Adelia gritted her teeth. “A weedy little man who fainted when Mansur, Allie, and I arrived at his inn; he knew he’d killed the wrong people.” She leaned forward. “Rowley, I know he did. What’s Emma’s mule doing up in the abbey pasture? Hilda, Godwyn, they sold her goods once she was dead—horses, cart, clothes, jewels. That’s what I was about when you arrived, searching for something, anything, that still belongs to her.”

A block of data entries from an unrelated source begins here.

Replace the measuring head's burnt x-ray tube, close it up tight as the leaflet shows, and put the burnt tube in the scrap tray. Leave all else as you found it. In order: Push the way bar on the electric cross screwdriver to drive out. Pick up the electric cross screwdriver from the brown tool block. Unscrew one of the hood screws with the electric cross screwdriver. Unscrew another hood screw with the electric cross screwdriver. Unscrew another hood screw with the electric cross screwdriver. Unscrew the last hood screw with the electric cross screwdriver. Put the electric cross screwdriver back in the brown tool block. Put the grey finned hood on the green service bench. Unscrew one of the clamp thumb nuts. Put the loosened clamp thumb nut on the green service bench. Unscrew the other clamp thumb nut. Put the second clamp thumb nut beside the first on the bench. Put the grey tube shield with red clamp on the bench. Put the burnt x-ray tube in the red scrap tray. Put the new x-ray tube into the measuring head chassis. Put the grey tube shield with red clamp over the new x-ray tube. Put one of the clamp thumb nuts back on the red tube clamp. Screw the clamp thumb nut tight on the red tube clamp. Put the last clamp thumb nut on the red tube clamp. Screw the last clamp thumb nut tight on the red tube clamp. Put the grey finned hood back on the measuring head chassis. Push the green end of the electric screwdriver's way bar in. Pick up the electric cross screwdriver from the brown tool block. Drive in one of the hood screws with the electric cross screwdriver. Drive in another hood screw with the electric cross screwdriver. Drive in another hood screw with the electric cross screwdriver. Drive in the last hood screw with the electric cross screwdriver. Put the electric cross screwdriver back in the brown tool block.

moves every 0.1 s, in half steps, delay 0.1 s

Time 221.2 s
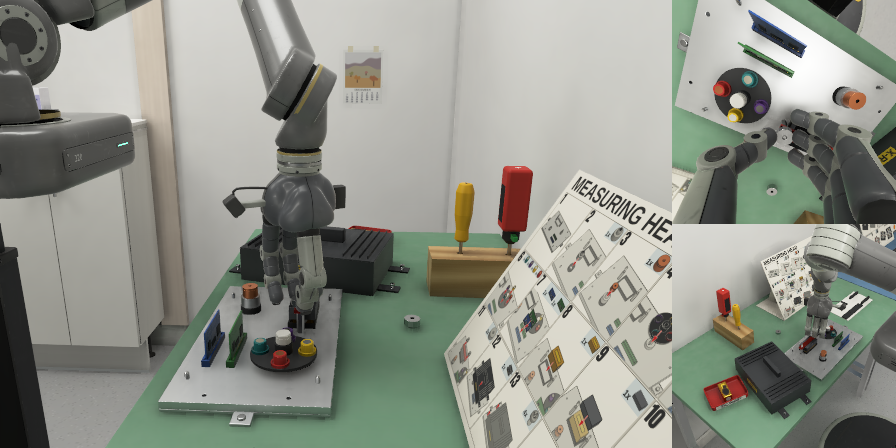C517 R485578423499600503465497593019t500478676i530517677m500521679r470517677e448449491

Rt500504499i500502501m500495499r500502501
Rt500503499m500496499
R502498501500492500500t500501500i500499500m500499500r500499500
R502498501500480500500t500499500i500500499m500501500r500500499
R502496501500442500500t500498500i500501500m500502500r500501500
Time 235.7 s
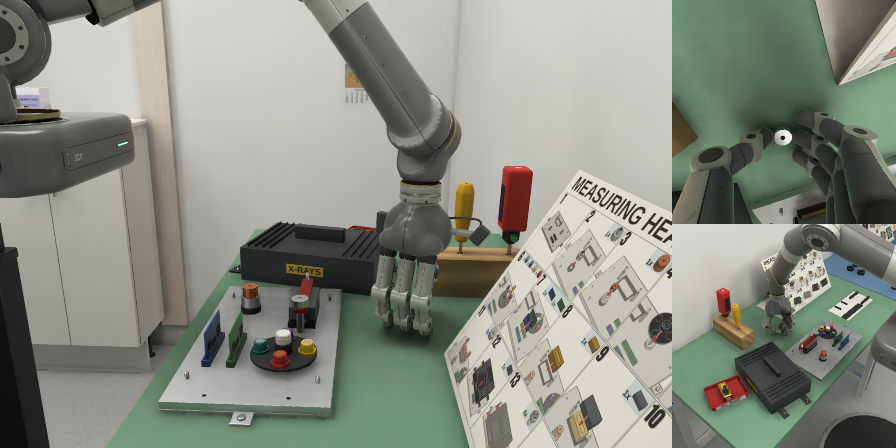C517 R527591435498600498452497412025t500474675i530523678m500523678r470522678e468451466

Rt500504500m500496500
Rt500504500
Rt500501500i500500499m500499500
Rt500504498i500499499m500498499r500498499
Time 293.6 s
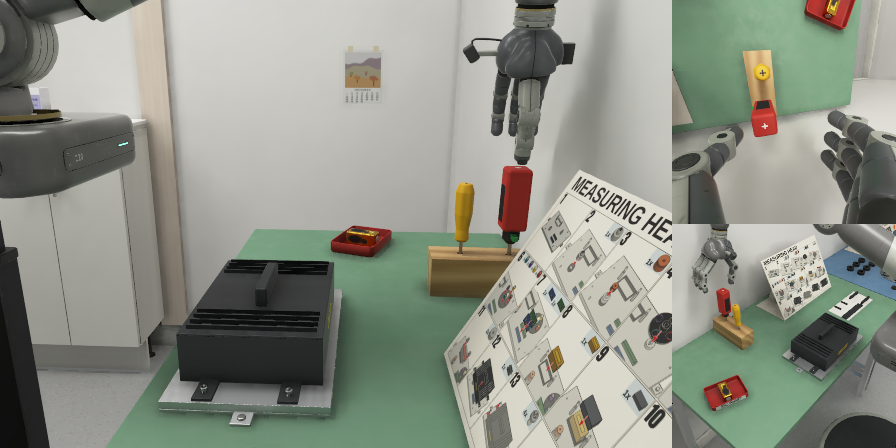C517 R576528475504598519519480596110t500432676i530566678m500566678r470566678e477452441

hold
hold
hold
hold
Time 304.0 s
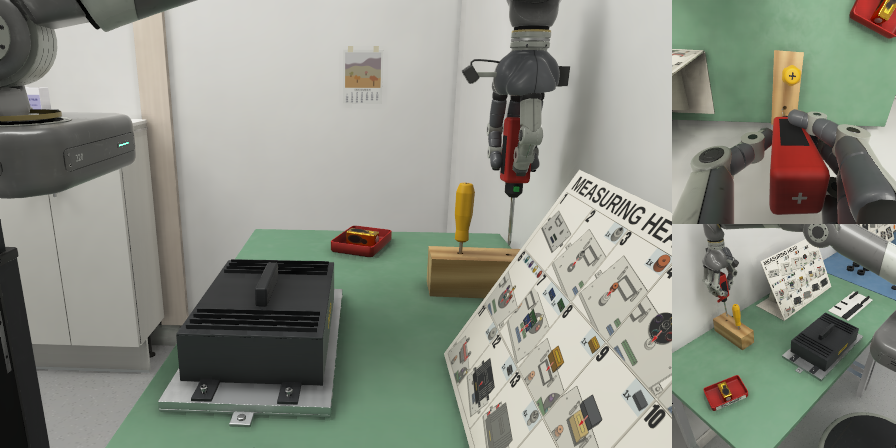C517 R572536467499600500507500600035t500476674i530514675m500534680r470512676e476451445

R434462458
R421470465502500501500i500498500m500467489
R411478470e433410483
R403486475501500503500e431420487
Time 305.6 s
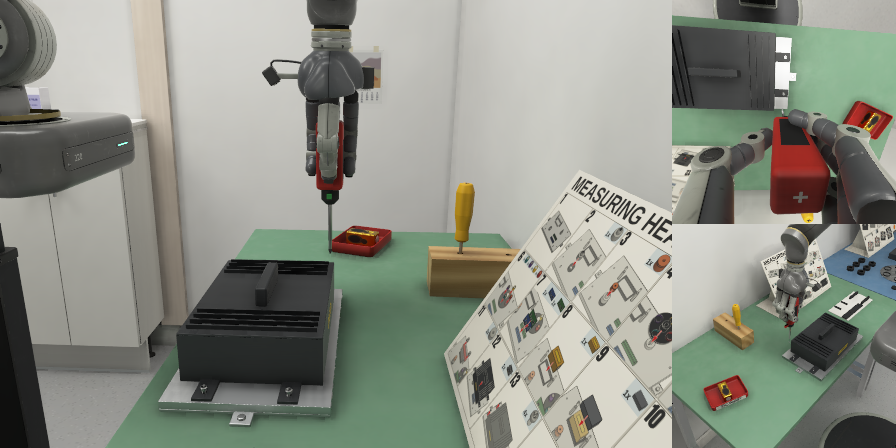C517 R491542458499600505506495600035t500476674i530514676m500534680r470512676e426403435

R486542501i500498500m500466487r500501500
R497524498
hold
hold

He teetered his chair back. The lantern on the table between the two of them threw an upward light on his face, emphasizing its bones, leaving the sockets of his eyes dark. He’d always been a big, well-fleshed man—his first
years as bishop had rendered him almost plump; too many clerical feasts and dinners—but he was thinner now than she’d ever seen him. It suited him. But, blast him, he was complacent, a know-it-all. Power did that, she supposed. Too much “Yes, my lord bishop,” “No, my lord bishop.”
“And have you found it?” he asked, sure of the answer.
“No.”
“There you are, then.”
Adelia stood up. They could sit here all night while she kept advancing her theory and he kept refuting it. Well, she at least wasn’t going to. “Come on, you can help me look.” She took up the lantern.
Sighing heavily, he followed her.
It was only as they went up the stairs that she remembered the door to Mansur and Gyltha’s room. “Somebody might be in there,” she said, pointing. She could be brave now.
“A murderous landlord?” Dramatically, he drew his sword. “Let me at him. I’ll run the varlet through.”
She held the lantern so that they could both see as she went in behind him. An almost simultaneous crack of lightning and thunder made them crouch—and sent a figure scuttling under the bed. They heard it moan.
Adelia drooped with relief. “Millie, it’s me. Don’t be frightened, it’s me. This gentleman’s a friend.” Then she remembered. What use of verbal reassurance to a girl who couldn’t hear it?
Signing to Rowley to sheathe his sword, she went forward, letting the lantern shine on Millie’s terrified face.
They took the girl downstairs to the parlor. Rowley administered brandy. “She can’t hear the thunder, you say?”
“I don’t think so. But she’s frightened of something, poor child. She knows. . . .” Gently, Adelia cupped the girl’s face in her hands, mouthing words. “Millie, what . . . happened … to the lady . . . who came here . . . with her little boy? Oh, this is hopeless.” She turned to the table and drew three figures in its light layer of dust with her finger—a large one with a sword in its hand, that of a woman, and, finally, that of a child.
“These three, Millie,” she begged, pointing. “They came here. What happened to them?”